Of 95 enrolled patients, 47 were assigned to pre-emptive, and 48 to reactive treatment. The incidence of ≥grade 2 skin toxicities during the 6-week treatment period (investigators' assessment) was 21.3% and 62.5% (risk ratio [RR], 0.34; 95% CI, 0.19 to 0.62; P < 0.001) for the pre-emptive and reactive treatment groups, respectively. A similar trend was observed in central review (18.6% and 50.0%, respectively [RR, 0.37; 95% CI, 0.19 to 0.74; P = 0.002]). On the final survival analysis, there were no statistical differences in overall response rate (13.3% vs 18.2%; P = 0.530), progression free survival (3.6 vs 4.0 months; hazard ratio [HR], 1.270; 95% CI, 0.833 to 1.938; P = 0.267), overall survival (8.2 vs 12.1 months, [HR, 1.150; 95% CI, 0.754 to 1.755; P = 0.515]) between pre-emptive and reactive treatment groups.

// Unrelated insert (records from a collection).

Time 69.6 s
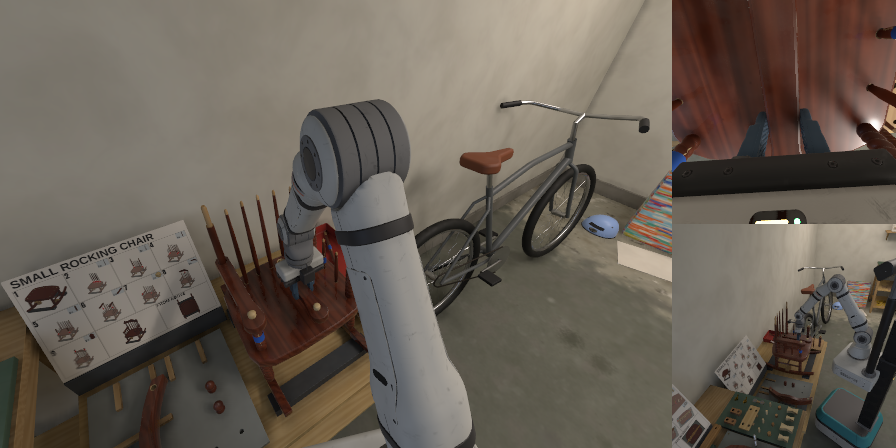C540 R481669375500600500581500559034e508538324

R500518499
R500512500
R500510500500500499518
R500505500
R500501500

Pre-emptive skin treatment could reduce the severity of skin toxicities during Pmab treatment. On the final survival analysis, pre-emptive skin treatment did not affect the anti-tumor efficacy of Pmab. Our data clearly validate that pre-emptive treatment can also be recommended in Japanese patients. This analysis had been presented at the European Cancer Congress 2015 (Kobayashi Y, et al. Abstract number was 2 094).

Clinical trial identification



Y. Komatsu: Honoraria: Yakult Honsha Co., Ltd., Takeda Pharmaceutical Co., Ltd. Research fund: Yakult Honsha Co., Ltd., Daiichi Sankyo Co., Ltd., Takeda Pharmaceutical Co., Ltd. Y. Sakata: Honoraria Daiichi Sankyo Co., Ltd. Yakult Honsha Co., Ltd. All other authors have declared no conflicts of interest.